Geography played a part in things, too: Daniel, Spoon's lead songwriter, moved back to his home state of Texas in 2019, following stretches in Oregon and California.
Fittingly, Lucifer on the Sofa is also the first full-length from the quintet – currently comprising Daniel, drummer Jim Eno, guitarists/keyboardists Alex Fischel and Gerardo Larios, and bassist Ben Trokan – to be recorded in full at Eno’s Austin-based Public HiFi studio in more than a decade. Going back home revealed a few quirks to the two-floor home studio situated in Eno’s backyard.
“The performance room has really tall ceilings,” Daniel explains. “In fact, it’s kind of hard to tame that room at times, especially on the drums. It sounds big, so we have to make little houses with gobos around the instruments to deaden things at times.”
Despite deadening the room, there’s an undeniably lively feel running through Lucifer on the Sofa. Take its seismic, swagger-heavy cover of Smog’s Held, or the stylish sneer Daniel’s right hand brings on the Stones-y The Devil & Mister Jones. On Satellite, Fischel and Larios even go Guitar Hero with back-to-back bend-a-thons.
The album’s rowdiest moment is a sweat-slickened boogie by the name of The Hardest Cut. Imagine the band’s iconic The Way We Get By reimagined as a riff-roaring, ZZ Top-styled bump, performed behind a veil of chickenwire somewhere in a shack outside La Grange.
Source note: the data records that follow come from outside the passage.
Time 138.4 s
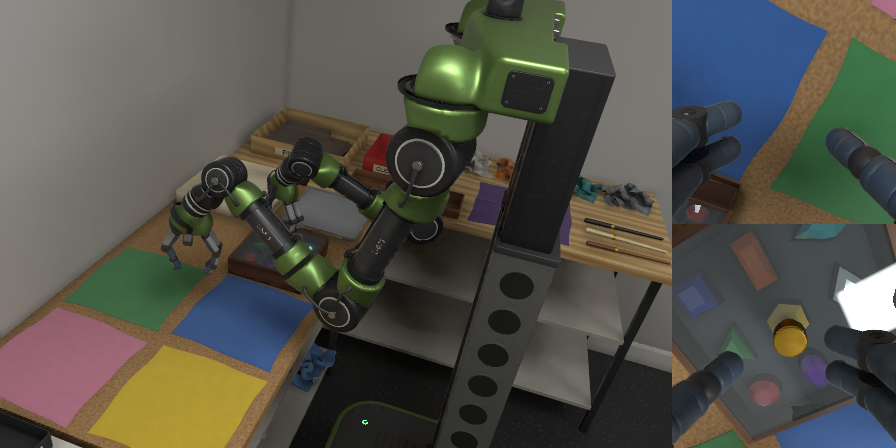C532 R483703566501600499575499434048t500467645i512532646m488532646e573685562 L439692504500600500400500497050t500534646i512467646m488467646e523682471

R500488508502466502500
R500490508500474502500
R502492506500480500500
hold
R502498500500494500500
Daniel, Fischel, and Larios’ guitars collectively sound like they’re on the precipice of snapping as they wham into the chorus’ resolving, body-bowing drop D. Larios, who joined up with the band in 2019, further ratchets up the intensity with a spitfire fret-crawl unlike any lead in Spoon’s prolific catalog. All told, Lucifer on the Sofa makes for an extra gutsy outing from the always sterling Spoon.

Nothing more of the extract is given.